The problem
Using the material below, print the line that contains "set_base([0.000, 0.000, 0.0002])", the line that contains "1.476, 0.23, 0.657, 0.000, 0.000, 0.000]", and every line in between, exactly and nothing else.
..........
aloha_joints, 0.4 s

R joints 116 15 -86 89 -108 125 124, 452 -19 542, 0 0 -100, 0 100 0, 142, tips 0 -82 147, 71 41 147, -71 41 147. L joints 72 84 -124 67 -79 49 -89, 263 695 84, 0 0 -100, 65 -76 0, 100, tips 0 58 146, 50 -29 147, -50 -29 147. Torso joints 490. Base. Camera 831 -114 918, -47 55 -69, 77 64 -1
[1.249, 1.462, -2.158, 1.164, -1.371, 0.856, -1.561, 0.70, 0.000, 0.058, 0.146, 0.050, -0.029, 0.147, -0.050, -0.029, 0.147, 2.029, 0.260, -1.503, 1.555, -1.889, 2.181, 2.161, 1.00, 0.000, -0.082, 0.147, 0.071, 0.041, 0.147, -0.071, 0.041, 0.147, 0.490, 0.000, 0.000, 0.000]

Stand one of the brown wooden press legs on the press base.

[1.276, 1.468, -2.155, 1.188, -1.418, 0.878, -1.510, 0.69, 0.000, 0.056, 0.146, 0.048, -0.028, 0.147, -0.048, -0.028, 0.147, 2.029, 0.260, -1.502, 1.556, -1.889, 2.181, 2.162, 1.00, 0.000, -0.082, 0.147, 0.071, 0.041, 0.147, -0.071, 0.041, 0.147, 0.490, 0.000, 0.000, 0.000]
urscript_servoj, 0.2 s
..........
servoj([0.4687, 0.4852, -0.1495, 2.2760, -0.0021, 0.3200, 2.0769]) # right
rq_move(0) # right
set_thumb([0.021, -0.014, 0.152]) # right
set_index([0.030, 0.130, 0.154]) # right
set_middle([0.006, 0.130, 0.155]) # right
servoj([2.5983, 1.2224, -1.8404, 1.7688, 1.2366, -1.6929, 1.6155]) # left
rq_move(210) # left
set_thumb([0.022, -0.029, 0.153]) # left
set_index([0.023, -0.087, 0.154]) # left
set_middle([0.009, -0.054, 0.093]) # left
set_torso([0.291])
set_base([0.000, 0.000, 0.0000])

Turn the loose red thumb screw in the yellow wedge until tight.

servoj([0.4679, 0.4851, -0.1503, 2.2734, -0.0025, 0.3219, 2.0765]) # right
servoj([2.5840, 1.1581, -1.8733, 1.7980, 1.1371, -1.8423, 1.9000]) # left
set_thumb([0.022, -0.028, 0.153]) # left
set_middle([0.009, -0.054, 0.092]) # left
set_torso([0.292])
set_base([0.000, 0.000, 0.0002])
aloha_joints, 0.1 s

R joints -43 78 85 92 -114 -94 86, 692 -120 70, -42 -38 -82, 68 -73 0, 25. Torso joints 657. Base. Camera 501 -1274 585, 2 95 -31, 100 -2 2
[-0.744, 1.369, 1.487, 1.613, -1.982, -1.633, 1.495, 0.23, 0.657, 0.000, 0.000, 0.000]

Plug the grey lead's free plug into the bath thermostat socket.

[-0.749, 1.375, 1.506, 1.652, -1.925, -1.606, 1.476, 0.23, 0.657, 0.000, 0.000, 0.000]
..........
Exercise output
set_base([0.000, 0.000, 0.0002])
aloha_joints, 0.1 s

R joints -43 78 85 92 -114 -94 86, 692 -120 70, -42 -38 -82, 68 -73 0, 25. Torso joints 657. Base. Camera 501 -1274 585, 2 95 -31, 100 -2 2
[-0.744, 1.369, 1.487, 1.613, -1.982, -1.633, 1.495, 0.23, 0.657, 0.000, 0.000, 0.000]

Plug the grey lead's free plug into the bath thermostat socket.

[-0.749, 1.375, 1.506, 1.652, -1.925, -1.606, 1.476, 0.23, 0.657, 0.000, 0.000, 0.000]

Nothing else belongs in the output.